"Waktu kita muda, kita bersumpah, siap memberikan segala-galanya untuk bangsa Indonesia. Waktu itu Indonesia baru merdeka, kami ingin Indonesia menjadi negara makmur, tidak ada laki-laki dan perempuan Indonesia yang sulit mencari pekerjaan. Tidak ada orang tua, yang tidak bisa mengirim anak-anaknya ke sekolah," kata dia.
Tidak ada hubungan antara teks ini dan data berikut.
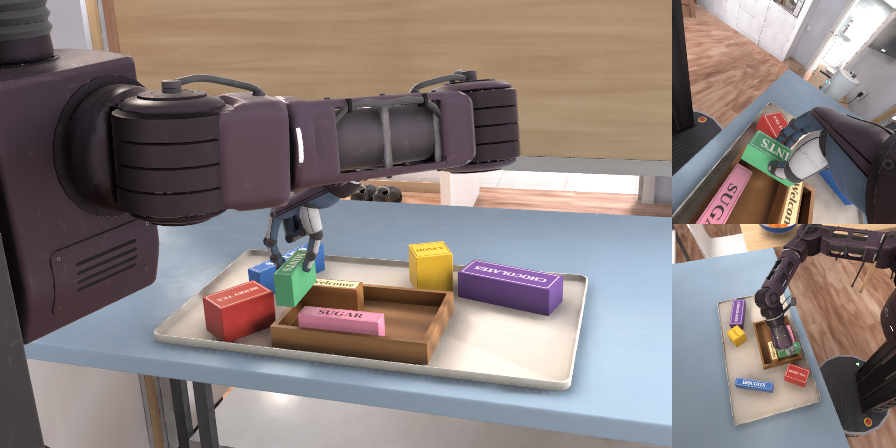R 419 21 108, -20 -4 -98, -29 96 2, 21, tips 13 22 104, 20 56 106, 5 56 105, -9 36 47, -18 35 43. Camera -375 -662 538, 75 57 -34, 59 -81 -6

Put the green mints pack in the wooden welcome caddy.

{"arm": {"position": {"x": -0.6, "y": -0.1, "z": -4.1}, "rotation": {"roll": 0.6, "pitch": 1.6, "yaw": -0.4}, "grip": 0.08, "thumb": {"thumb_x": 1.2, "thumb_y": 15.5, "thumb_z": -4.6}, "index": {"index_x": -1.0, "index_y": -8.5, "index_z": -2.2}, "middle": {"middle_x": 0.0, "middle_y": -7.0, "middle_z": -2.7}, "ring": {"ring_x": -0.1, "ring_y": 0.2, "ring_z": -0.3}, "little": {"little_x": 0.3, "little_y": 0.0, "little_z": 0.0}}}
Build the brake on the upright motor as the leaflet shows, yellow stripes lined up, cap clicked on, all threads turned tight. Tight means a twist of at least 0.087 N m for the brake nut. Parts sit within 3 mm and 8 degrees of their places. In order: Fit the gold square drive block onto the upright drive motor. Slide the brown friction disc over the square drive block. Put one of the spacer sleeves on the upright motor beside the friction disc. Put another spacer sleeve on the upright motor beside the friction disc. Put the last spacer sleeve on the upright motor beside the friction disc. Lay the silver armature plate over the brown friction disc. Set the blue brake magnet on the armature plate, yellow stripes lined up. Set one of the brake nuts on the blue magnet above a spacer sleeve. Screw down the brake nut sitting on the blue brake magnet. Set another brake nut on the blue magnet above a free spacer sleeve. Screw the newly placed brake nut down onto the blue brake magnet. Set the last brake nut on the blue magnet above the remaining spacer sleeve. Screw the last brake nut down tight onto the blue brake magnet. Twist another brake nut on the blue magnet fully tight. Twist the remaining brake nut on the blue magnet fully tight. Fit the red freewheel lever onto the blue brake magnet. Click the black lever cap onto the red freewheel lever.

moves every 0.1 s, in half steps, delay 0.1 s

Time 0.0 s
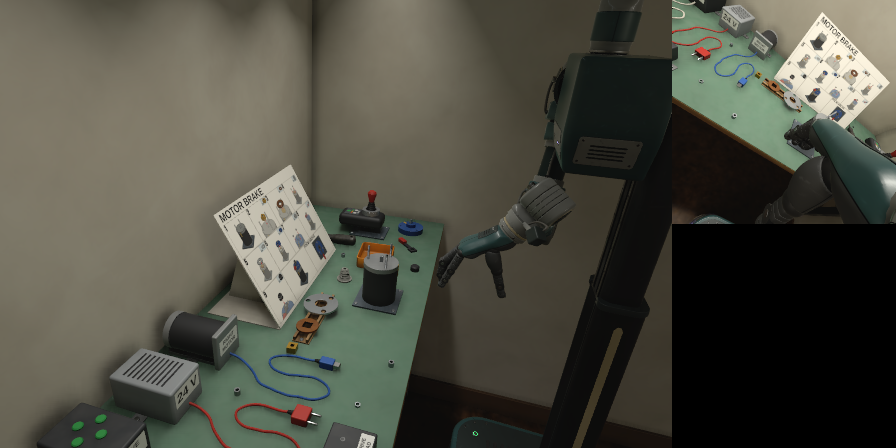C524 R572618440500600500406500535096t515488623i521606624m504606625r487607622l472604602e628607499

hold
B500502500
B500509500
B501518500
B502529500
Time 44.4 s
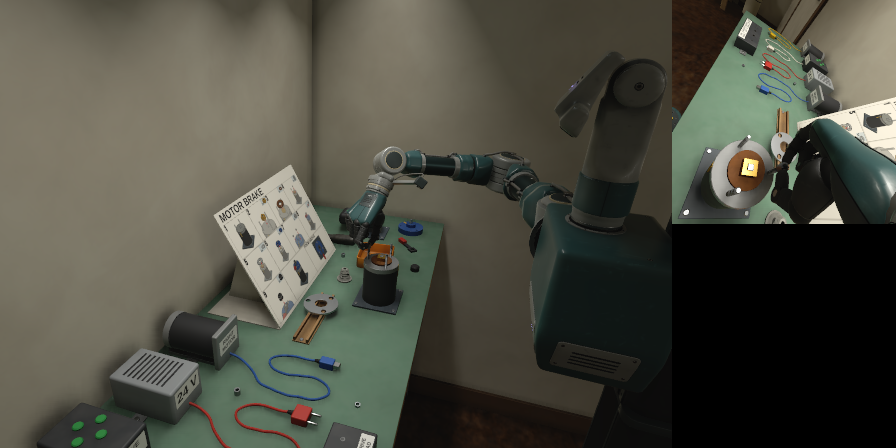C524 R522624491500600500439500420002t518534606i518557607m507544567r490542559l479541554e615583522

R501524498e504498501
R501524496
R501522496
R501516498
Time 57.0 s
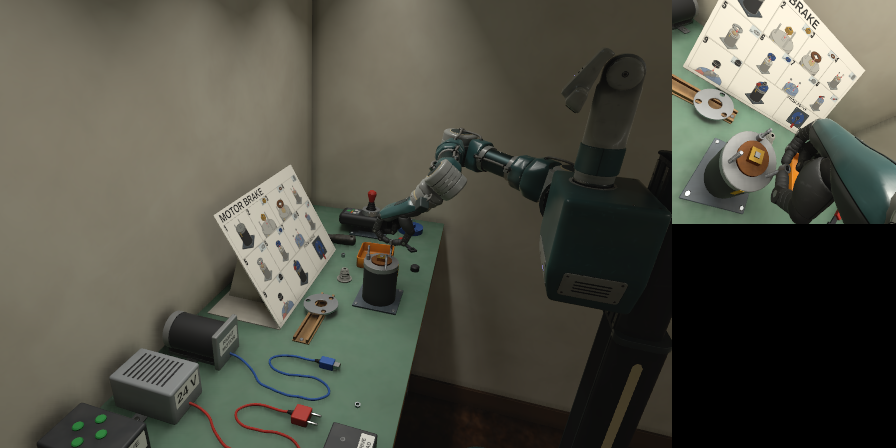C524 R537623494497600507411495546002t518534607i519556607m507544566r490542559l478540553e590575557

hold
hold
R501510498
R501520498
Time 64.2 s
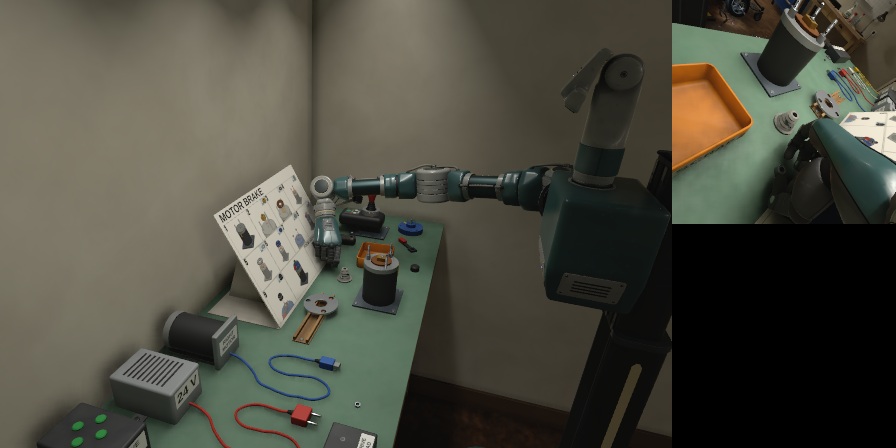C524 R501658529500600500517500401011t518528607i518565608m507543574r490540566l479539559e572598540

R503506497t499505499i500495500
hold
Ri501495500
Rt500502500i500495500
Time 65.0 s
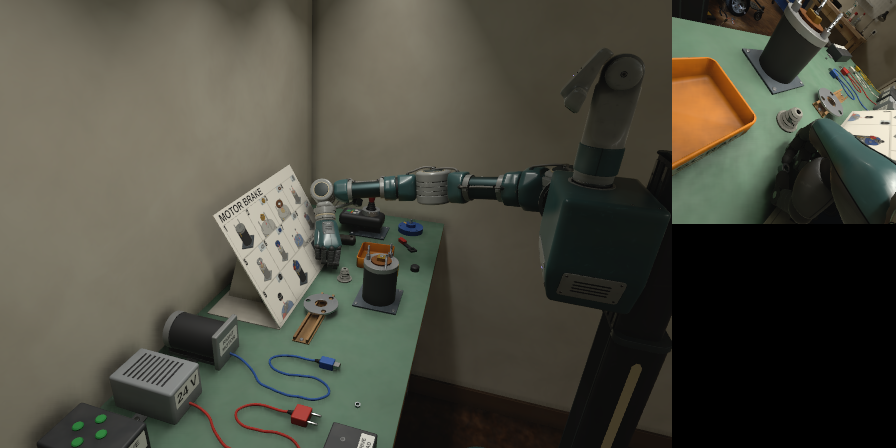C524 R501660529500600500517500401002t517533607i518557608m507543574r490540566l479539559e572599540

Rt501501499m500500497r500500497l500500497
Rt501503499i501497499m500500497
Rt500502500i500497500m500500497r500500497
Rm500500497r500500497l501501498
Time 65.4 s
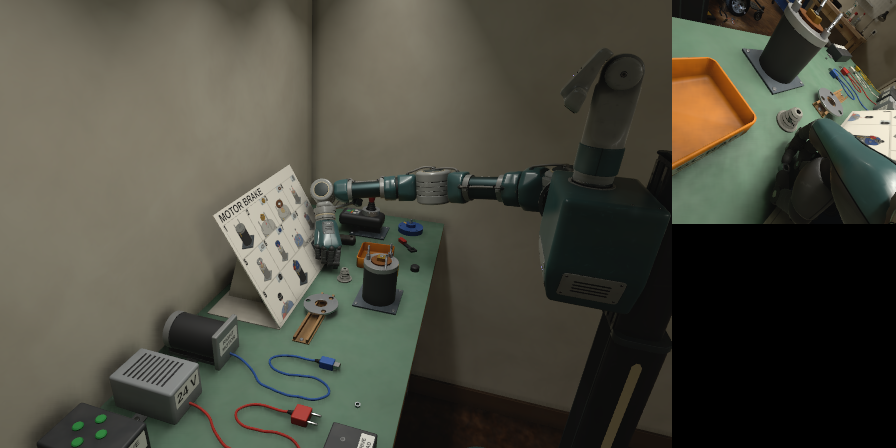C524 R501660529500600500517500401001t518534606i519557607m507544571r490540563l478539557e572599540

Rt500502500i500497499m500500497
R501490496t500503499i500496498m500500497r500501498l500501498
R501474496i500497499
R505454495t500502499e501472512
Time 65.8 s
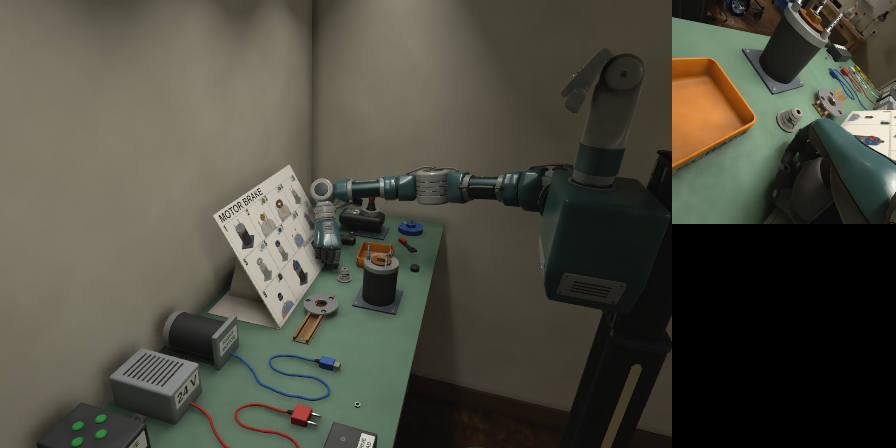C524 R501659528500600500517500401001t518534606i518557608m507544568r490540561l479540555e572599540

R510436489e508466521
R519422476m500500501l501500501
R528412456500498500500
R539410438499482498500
Prabowo menyampaikan di masa-masa awal kemerdekaan selepas penjajahan, seluruh pemimpin bangsa berjuang mempertahankan negara, karena Indonesia saat itu masih miskin, namun kaya sumber daya alam (SDA).
"Karena Nusantara ini sangat kaya, kita sangat kaya. Dan sampai saat ini kita masih sangat kaya," katanya.
Menurut Prabowo, dalam perjalanan kepemimpinan Indonesia, setiap pemimpin pasti mempunyai jasa atas kemajuan bangsa. Namun demikian, pasti pula ada kekurangan, sehingga tugas pemimpin selanjutnya adalah meneruskan kemajuan yang lebih hebat.
"Dari zaman Bung Karno, apakah pak Karno ada kekurangan? Ada. Namanya manusia. Pak Harto, membuat kita swasembada, apakah ada kekurangan? Ada. Namanya manusia, Pak Habibie majukan teknologi, ada kekurangan? Ada. Gusdur, Bu Mega, Pak SBY, Pak Jokowi. Khususnya Presiden Jokowi, kita harus meneruskannya kemajuan dengan lebih hebat," kata Prabowo.